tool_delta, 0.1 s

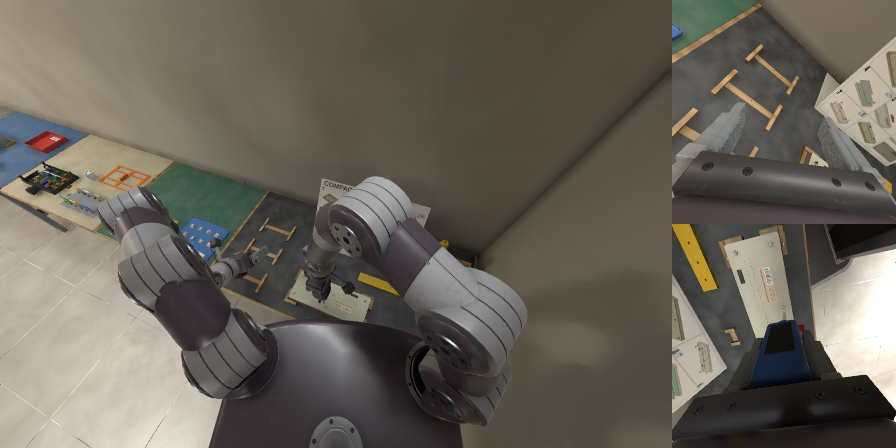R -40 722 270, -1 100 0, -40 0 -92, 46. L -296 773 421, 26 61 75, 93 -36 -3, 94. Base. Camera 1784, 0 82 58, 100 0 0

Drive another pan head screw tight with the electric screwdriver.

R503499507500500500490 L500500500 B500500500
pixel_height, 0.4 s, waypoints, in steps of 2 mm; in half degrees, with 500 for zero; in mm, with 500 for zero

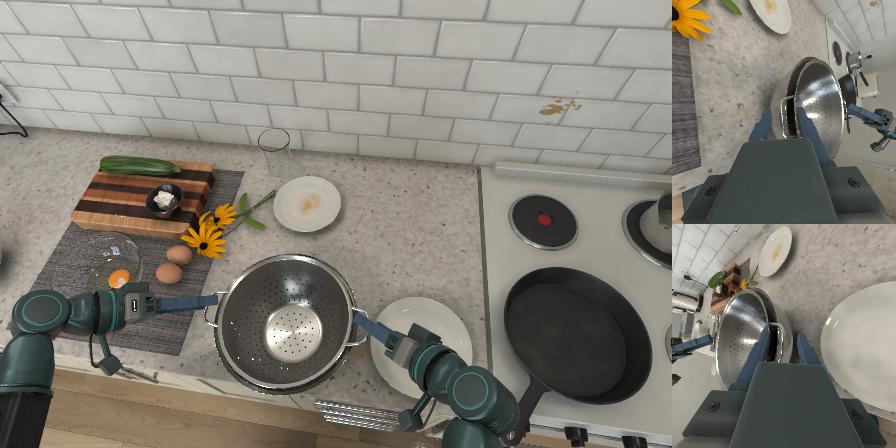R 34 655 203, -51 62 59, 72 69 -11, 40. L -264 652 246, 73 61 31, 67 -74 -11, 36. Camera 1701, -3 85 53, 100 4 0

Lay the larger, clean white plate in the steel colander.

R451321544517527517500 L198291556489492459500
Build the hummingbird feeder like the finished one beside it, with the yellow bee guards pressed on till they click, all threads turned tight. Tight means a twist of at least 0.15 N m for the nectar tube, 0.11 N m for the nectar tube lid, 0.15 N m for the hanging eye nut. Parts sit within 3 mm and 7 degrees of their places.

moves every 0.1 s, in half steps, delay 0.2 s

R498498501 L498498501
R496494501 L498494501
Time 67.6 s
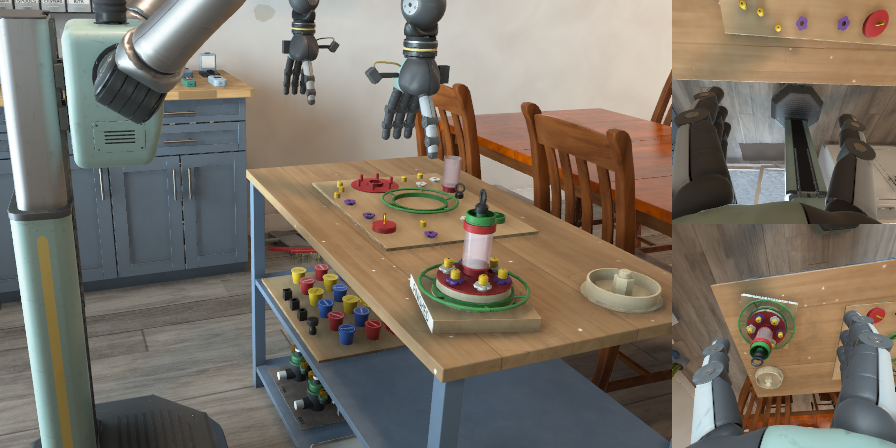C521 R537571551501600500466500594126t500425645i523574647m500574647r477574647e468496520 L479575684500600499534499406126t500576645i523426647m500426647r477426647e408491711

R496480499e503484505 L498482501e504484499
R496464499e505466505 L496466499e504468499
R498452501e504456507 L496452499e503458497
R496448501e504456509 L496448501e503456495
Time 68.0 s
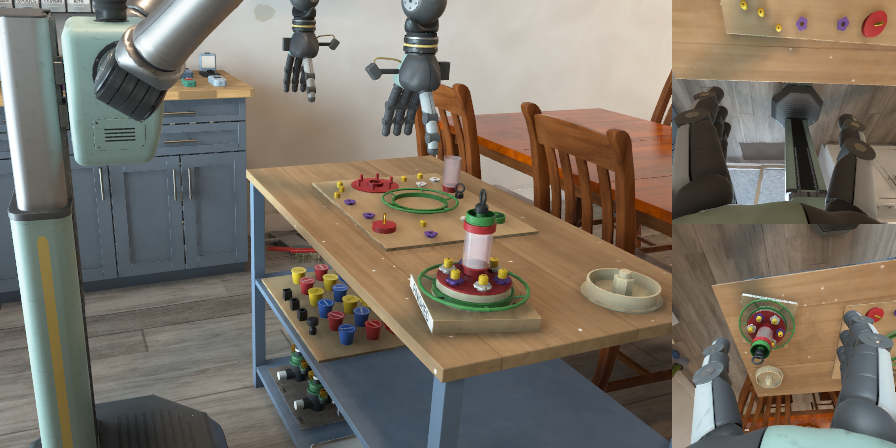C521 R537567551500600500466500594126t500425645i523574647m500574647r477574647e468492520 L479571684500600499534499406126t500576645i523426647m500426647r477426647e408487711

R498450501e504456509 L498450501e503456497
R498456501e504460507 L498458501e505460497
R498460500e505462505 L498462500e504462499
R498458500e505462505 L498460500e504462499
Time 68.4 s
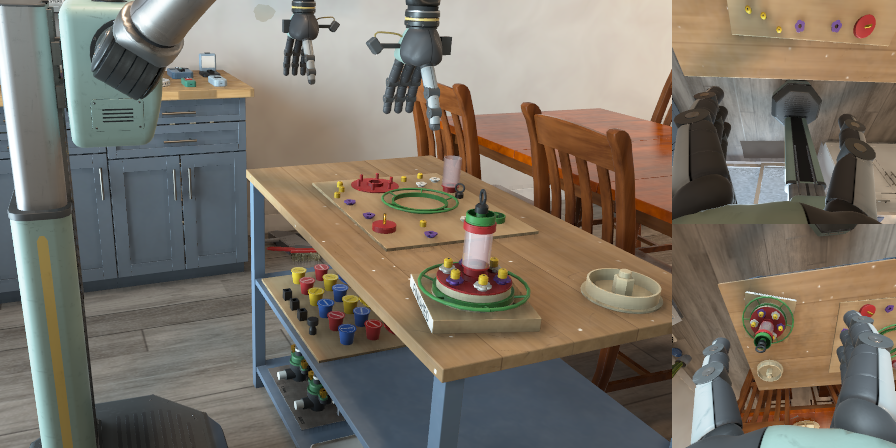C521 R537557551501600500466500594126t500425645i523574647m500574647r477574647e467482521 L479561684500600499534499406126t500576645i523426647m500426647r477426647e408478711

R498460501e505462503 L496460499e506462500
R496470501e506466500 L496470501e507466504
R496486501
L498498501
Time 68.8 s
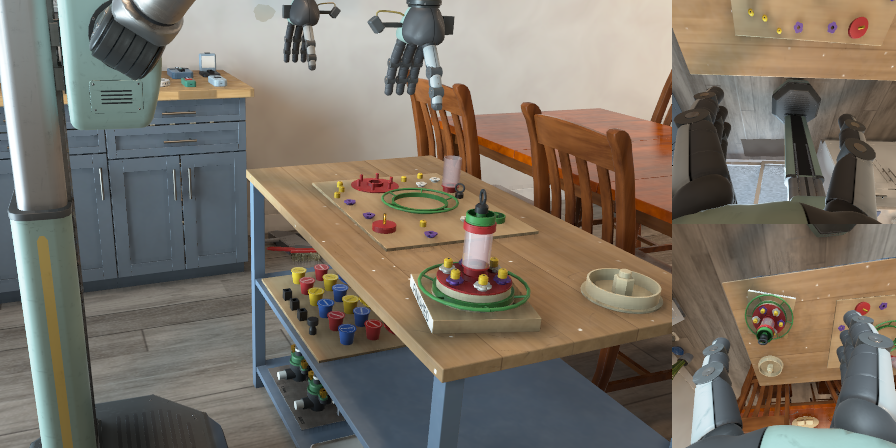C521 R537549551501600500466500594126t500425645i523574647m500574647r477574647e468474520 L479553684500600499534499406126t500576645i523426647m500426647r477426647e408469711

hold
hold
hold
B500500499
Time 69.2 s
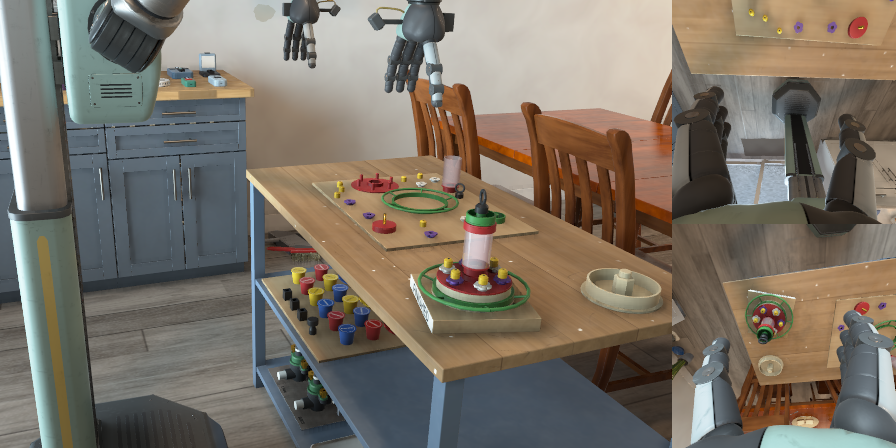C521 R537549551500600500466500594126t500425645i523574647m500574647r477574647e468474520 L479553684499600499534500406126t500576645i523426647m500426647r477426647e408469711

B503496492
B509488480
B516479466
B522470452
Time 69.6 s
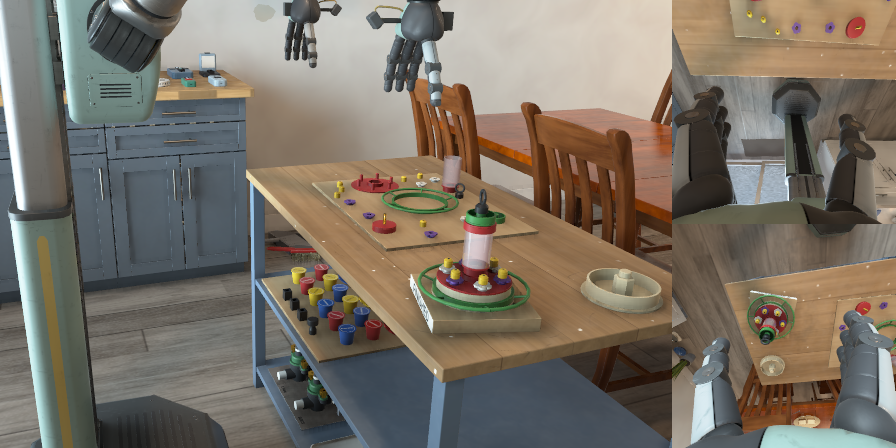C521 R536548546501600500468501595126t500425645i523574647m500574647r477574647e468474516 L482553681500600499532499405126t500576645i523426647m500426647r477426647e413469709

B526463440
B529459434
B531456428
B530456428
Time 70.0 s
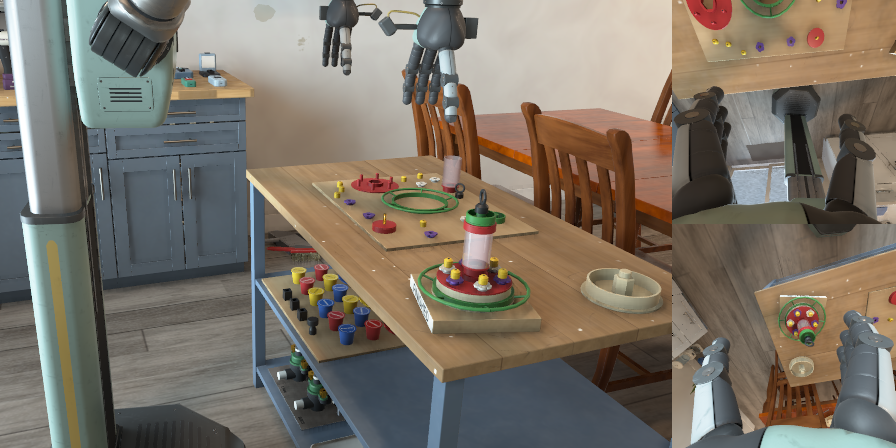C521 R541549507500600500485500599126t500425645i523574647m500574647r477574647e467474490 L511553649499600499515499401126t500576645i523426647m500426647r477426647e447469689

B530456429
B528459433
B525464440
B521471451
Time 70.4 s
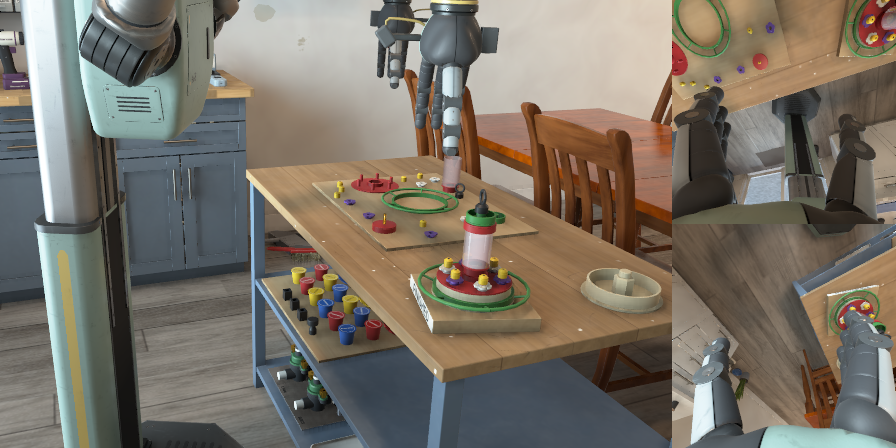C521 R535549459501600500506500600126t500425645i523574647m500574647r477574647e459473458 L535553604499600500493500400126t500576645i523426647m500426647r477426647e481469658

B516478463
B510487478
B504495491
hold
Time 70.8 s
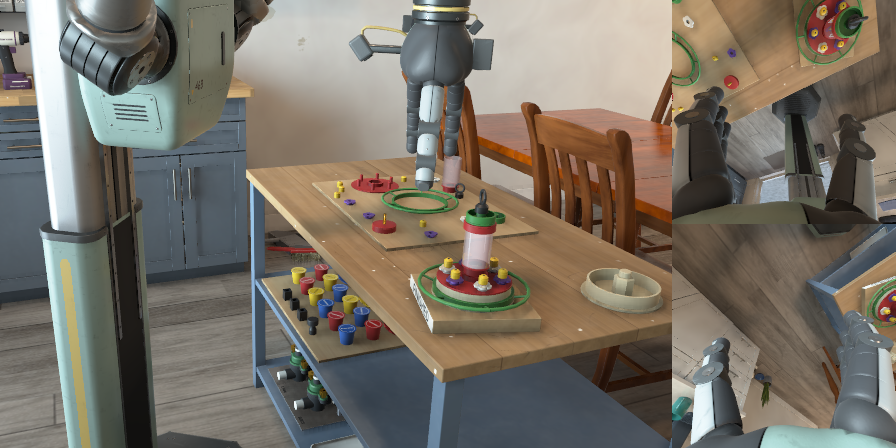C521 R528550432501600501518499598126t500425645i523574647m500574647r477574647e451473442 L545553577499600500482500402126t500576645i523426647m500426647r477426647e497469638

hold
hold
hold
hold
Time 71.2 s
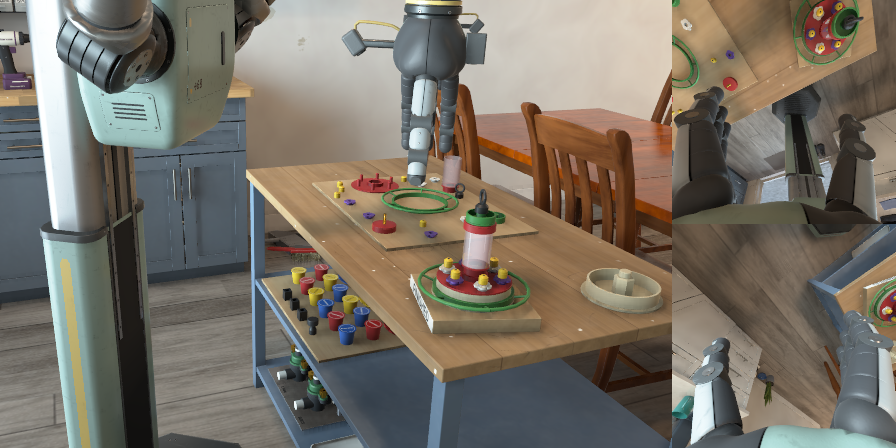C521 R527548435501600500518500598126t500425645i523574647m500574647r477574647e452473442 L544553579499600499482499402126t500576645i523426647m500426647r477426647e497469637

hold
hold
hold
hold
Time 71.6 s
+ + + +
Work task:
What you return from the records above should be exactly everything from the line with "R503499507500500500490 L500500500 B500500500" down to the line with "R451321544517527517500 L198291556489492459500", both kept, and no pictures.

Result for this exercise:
R503499507500500500490 L500500500 B500500500
pixel_height, 0.4 s, waypoints, in steps of 2 mm; in half degrees, with 500 for zero; in mm, with 500 for zero

R 34 655 203, -51 62 59, 72 69 -11, 40. L -264 652 246, 73 61 31, 67 -74 -11, 36. Camera 1701, -3 85 53, 100 4 0

Lay the larger, clean white plate in the steel colander.

R451321544517527517500 L198291556489492459500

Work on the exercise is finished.